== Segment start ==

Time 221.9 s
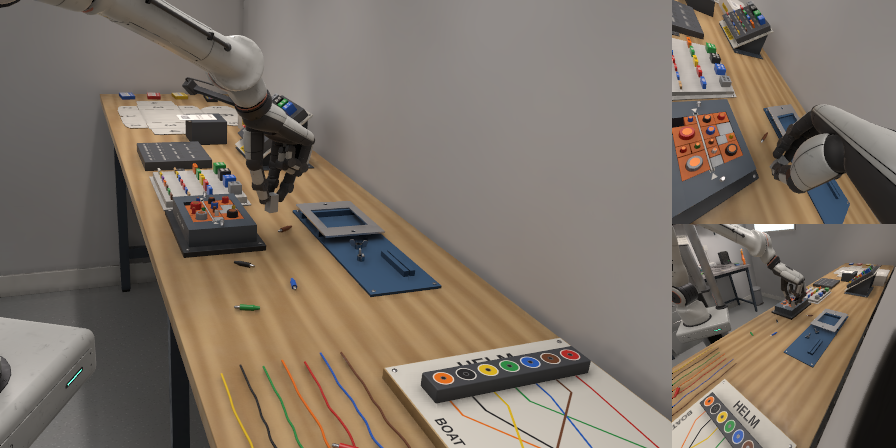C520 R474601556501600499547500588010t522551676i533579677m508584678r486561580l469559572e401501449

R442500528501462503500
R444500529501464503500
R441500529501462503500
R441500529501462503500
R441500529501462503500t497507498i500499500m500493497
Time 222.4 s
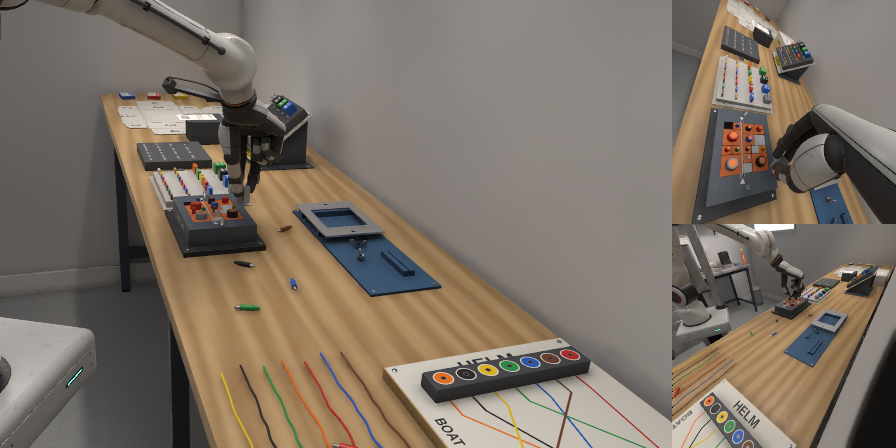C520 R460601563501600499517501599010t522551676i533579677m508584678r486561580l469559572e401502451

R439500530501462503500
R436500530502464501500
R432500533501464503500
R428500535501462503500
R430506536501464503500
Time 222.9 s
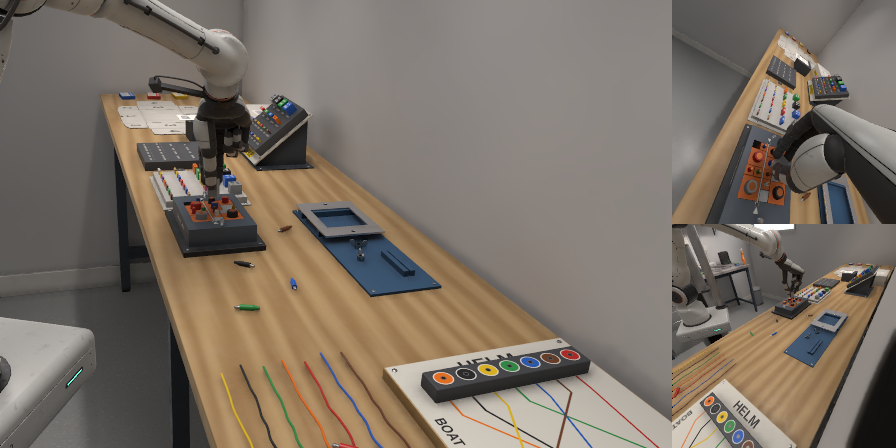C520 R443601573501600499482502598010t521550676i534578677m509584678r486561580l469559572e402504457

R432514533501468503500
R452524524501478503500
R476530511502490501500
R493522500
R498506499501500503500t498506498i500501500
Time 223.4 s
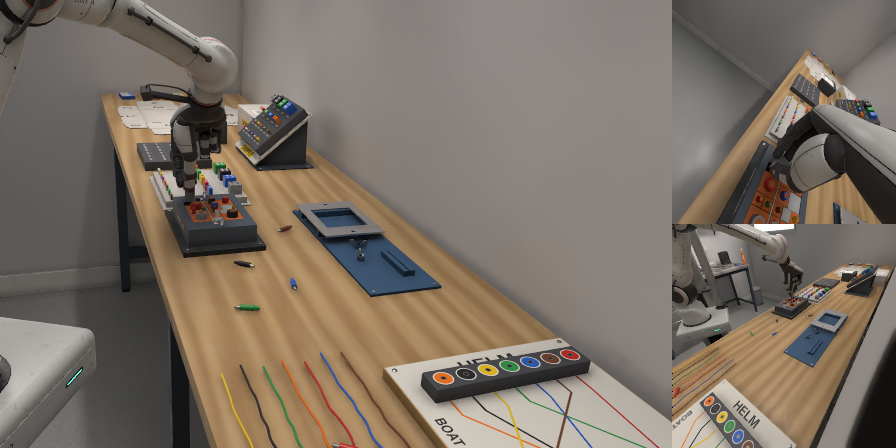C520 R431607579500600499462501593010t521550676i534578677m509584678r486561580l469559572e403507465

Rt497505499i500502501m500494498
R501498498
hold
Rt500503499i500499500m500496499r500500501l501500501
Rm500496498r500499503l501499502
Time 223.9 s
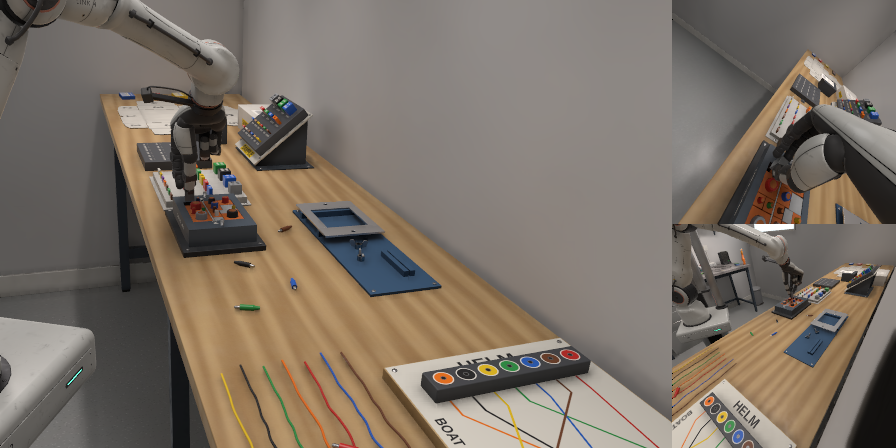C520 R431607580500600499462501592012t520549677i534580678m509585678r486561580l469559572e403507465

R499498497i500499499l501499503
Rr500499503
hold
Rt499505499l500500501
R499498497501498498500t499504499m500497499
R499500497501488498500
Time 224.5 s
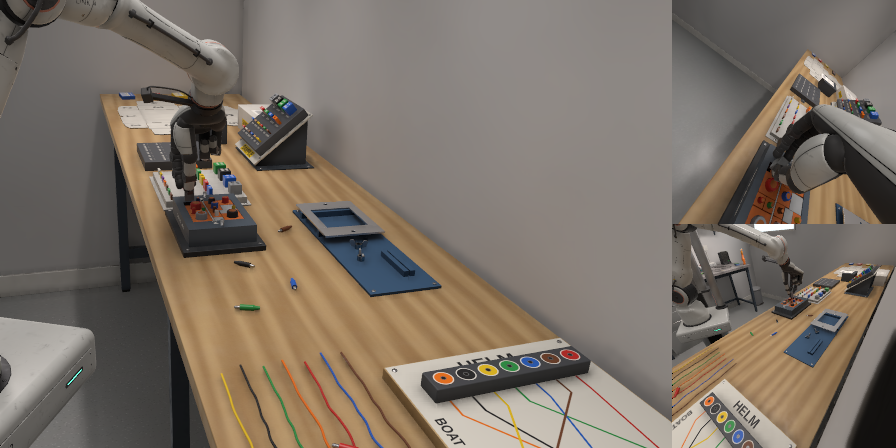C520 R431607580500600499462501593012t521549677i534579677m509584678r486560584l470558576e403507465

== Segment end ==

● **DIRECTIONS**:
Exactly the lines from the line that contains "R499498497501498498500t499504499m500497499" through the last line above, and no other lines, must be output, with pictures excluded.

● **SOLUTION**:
R499498497501498498500t499504499m500497499
R499500497501488498500
Time 224.5 s
C520 R431607580500600499462501593012t521549677i534579677m509584678r486560584l470558576e403507465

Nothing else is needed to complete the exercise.